Sunday, August 14, 2011

Chest pain severity not a heart attack indicator

NEW YORK (Reuters Health) - A high degree of pain does not make it any more likely that someone coming into the emergency room with chest pains is having a heart attack, researchers found in a study of more than 3,000 patients.

The most severe chest pain was not a good predictor of which patients were actually having a myocardial infarction, or heart attack, nor of which patients were most prone to having one within the next month.

Conversely, "If chest pain isn't severe, that doesn't mean it's not a heart attack," said Dr. Anna Marie Chang, an author of the study and an emergency physician at the Hospital of the University of Pennsylvania.

Using a scale of zero to 10, with zero representing no pain and 10 being the worst imaginable, researchers gauged the pain levels of about 3,300 patients who arrived at the UPenn hospital emergency department complaining of chest pain. They then followed the patients for 30 days to see who had further heart-related events.

Patients with the most severe chest pain were no more likely to be having a heart attack, or to have one within the next month, than patients with lesser pain. Pain that lasted more than an hour was also not a useful sign of a heart attack versus other conditions.
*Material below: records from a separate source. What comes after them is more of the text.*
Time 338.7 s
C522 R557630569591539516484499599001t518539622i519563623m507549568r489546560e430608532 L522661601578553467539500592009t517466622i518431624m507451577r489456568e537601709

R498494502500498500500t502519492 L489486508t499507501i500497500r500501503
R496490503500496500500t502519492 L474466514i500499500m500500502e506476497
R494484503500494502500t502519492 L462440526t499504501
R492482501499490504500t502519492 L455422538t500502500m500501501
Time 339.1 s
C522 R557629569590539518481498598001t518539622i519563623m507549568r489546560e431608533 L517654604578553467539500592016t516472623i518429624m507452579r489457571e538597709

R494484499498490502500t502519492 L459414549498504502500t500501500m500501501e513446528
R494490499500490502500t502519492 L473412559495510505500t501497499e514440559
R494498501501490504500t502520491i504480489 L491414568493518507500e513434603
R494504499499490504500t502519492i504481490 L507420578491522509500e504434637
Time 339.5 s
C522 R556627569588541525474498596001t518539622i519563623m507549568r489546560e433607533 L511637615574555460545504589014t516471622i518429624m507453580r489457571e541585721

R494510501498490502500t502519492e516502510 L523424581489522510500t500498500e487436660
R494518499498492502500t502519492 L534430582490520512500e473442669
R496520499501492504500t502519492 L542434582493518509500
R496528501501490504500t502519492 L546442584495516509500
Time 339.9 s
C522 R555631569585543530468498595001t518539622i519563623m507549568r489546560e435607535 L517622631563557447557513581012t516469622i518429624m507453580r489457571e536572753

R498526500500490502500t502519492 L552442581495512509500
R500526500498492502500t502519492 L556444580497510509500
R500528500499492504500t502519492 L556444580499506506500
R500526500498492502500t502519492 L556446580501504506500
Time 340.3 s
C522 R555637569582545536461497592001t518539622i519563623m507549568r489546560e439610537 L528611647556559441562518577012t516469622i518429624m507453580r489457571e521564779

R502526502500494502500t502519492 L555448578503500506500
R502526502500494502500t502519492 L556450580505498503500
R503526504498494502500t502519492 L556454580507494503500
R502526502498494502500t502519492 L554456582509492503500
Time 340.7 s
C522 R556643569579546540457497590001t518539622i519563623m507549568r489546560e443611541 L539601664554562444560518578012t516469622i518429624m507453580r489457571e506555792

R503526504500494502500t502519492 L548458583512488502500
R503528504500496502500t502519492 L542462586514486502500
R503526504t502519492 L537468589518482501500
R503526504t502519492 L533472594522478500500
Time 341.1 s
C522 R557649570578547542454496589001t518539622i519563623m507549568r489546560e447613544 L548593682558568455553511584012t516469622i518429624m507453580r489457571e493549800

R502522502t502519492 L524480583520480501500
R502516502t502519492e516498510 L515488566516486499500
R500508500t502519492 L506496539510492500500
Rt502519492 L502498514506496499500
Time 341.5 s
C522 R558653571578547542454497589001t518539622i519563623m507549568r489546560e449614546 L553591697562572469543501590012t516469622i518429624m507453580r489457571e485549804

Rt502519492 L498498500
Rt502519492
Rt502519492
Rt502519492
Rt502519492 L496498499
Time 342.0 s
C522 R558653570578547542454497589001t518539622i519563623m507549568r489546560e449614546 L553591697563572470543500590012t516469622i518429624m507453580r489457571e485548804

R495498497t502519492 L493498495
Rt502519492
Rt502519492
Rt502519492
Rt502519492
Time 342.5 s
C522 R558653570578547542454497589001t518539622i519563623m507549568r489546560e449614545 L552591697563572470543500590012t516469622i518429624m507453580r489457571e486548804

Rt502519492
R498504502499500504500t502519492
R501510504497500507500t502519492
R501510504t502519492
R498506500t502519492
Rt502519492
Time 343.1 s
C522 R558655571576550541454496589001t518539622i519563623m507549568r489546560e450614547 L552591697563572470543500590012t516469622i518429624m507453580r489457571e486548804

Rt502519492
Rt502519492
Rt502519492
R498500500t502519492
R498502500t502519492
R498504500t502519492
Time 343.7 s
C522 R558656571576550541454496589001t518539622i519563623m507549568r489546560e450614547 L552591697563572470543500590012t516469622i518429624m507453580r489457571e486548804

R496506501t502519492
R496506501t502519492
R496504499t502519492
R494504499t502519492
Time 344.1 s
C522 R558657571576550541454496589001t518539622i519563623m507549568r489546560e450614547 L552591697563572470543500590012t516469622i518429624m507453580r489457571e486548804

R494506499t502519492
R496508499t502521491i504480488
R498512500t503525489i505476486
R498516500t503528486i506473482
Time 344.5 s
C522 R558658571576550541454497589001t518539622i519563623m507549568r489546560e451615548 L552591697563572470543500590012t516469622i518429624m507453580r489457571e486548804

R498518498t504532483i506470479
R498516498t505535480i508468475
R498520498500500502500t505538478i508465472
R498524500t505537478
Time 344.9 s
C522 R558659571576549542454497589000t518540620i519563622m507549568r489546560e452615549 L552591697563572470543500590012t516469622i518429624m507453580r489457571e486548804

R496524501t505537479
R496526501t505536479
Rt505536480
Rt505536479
Chest pain of any severity should be cause for concern, experts caution. Pain is a red flag for other serious health problems, too, such as stomach ulcers or a tear in the aorta, the heart's main artery, like the one that killed actor John Ritter in 2003.

"The cause of chest pain may or may not be a heart attack, but it could definitely be something serious," said Dr. James Feldman, an emergency physician at Boston Medical Center who was not involved in the study.

Classic heart attack symptoms do include chest pain or pressure, but other hallmarks are shortness of breath, nausea, vomiting and faintness.

Moreover, the pain of a heart attack doesn't always settle in the chest area.

"Pain may occur in the chest, arm, jaw, back or abdomen and may be described differently by different people," said Dr. Rajiv Gulati, a cardiologist at the Mayo Clinic in Rochester, Minnesota, who was not involved in the study.

Although in the study pain severity wasn't a good indicator of who was having a heart attack at the hospital, having arrived at the emergency department in an ambulance was.

That may be because people tend to dismiss chest pain until they are having symptoms they deem serious enough to warrant calling emergency services, Feldman explained.

"If you are only waiting for crushing chest pain, you may wait to delay care, and that would be a problem," he said. "Any chest pain is a serious complaint and means you need to seek medical care right away."

"Unexplained chest discomfort should be taken seriously, regardless of the intensity of pain," Gulati agreed. "Early evaluation can save lives."

The current findings, published in the Annals of Emergency Medicine, could also help save doctors money by helping them judge who is and is not having a heart attack.

Failures to diagnose acute myocardial infarction account for 20 percent of malpractice claims paid out, the authors note, and some two to five percent of patients who are having heart attacks are inappropriately discharged from emergency departments.